Several couples head upstate to the country to watch a boat being built. Unfortunately they are stalked by a murderer behind a ghoulish mask. Savage Weekend is quite an interesting movie. It’s intriguing because, while it looks like many of the countless slice and dice flicks that made up the slasher cycle, it was in fact made some time before these films became popularised and clichéd. It displays some facets that would go on to constitute the classic style slasher film, yet it was made in 1976 and only released three years later in the wake of the huge success of Halloween (1978).

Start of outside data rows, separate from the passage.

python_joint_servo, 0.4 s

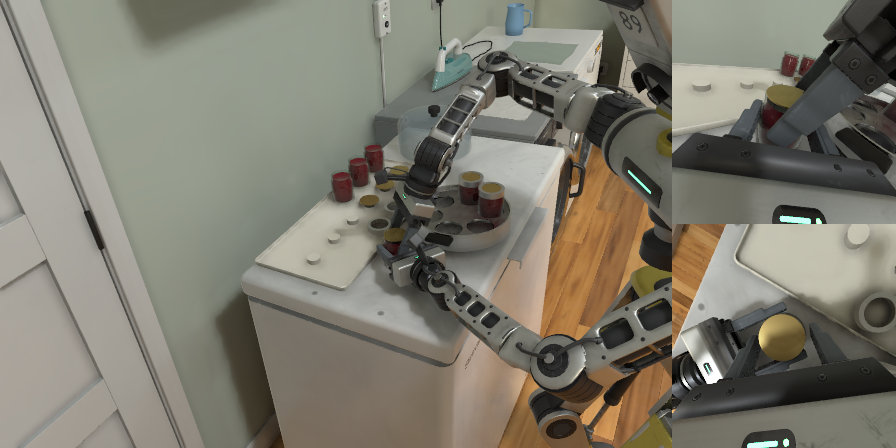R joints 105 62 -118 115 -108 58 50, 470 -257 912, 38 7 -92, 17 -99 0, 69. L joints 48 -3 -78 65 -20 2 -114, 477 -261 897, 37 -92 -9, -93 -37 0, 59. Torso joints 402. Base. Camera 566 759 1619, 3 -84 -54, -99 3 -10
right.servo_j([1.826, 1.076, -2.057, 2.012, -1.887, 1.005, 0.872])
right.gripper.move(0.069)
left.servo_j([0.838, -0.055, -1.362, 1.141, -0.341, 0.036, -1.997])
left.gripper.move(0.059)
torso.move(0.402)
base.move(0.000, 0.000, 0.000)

It seems to clearly have been a movie somewhat ahead of its time in this respect. Its story is one that would go on to become fairly standard in this sub-genre. A group of rich urban friends travel to a remote location for from R&R, before long a masked psychopath begins picking them off.

Notably, the characters here are adults, in this respect it deviates from the later slasher template which focused almost exclusively on teenagers. One thing these adults do have in common with their teenage descendants, however, is that they seem to spend an inordinate amount of time having sex. In fact Savage Weekend is pretty ram packed with abundant nudity. On the other hand, it also spends an unusually long time on the plot set-up, with a reasonable amount of character development before the killer finally kicks into action. Maybe it spends a little too long on the build-up in fairness, as it does feel at times that the movie could do with a little more thrills and suspense but in the final half hour, the bloody action is certainly ramped up.

If you can overlook the moments of despair, there’s enough material in this low-budget shocker to make it worthwhile. And while the climax descends into little more than a killing spree, it’s energetic, gruesome and the plot twists satisfying.